Phase I clinical trial of intracerebroventricular transplantation of allogeneic neural stem cells in people with progressive multiple sclerosis.

We report the analysis of 1 year of data from the first cohort of 15 patients enrolled in an open-label, first-in-human, dose-escalation phase I study (ClinicalTrials.gov: NCT03282760, EudraCT2015-004855-37) to determine the feasibility, safety, and tolerability of the transplantation of allogeneic human neural stem/progenitor cells (hNSCs) for the treatment of secondary progressive multiple sclerosis. Participants were treated with hNSCs delivered via intracerebroventricular injection in combination with an immunosuppressive regimen. No treatment-related deaths nor serious adverse events (AEs) were observed. All participants displayed stability of clinical and laboratory outcomes, as well as lesion load and brain activity (MRI), compared with the study entry. Longitudinal metabolomics and lipidomics of biological fluids identified time- and dose-dependent responses with increased levels of acyl-carnitines and fatty acids in the cerebrospinal fluid (CSF). The absence of AEs and the stability of functional and structural outcomes are reassuring and represent a milestone for the safe translation of stem cells into regenerative medicines.

Establishment of stable iPS-derived human neural stem cell lines suitable for cell therapies.

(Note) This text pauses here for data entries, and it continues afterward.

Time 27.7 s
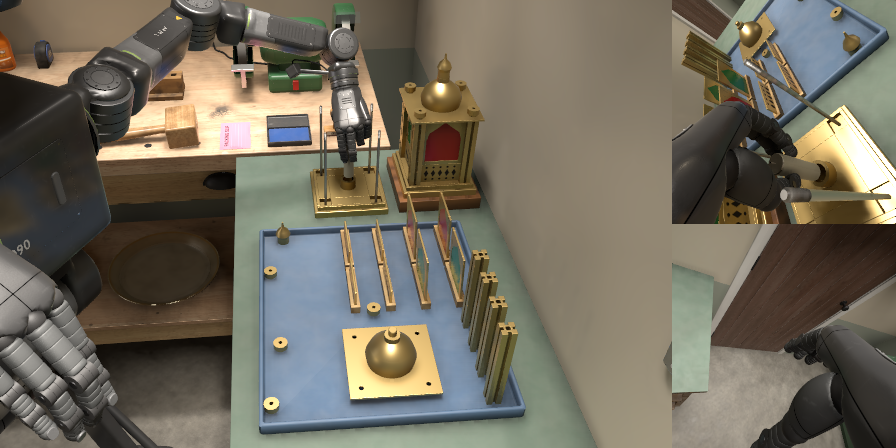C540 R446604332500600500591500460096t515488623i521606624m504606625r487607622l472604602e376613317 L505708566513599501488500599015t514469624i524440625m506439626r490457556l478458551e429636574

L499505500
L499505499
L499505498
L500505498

Establishing specific cell lineages from human induced pluripotent stem cells (hiPSCs) is vital for cell therapy approaches in regenerative medicine, particularly for neurodegenerative disorders. While neural precursors have been induced from hiPSCs, the establishment of hiPSC-derived human neural stem cells (hiNSCs), with characteristics that match foetal hNSCs and abide by cGMP standards, thus allowing clinical applications, has not been described. We generated hiNSCs by a virus-free technique, whose properties recapitulate those of the clinical-grade hNSCs successfully used in an Amyotrophic Lateral Sclerosis (ALS) phase I clinical trial. Ex vivo, hiNSCs critically depend on exogenous mitogens for stable self-renewal and amplification and spontaneously differentiate into astrocytes, oligodendrocytes and neurons upon their removal. In the brain of immunodeficient mice, hiNSCs engraft and differentiate into neurons and glia, without tumour formation. These findings now warrant the establishment of clinical-grade, autologous and continuous hiNSC lines for clinical trials in neurological diseases such as Huntington's, Parkinson's and Alzheimer's, among others.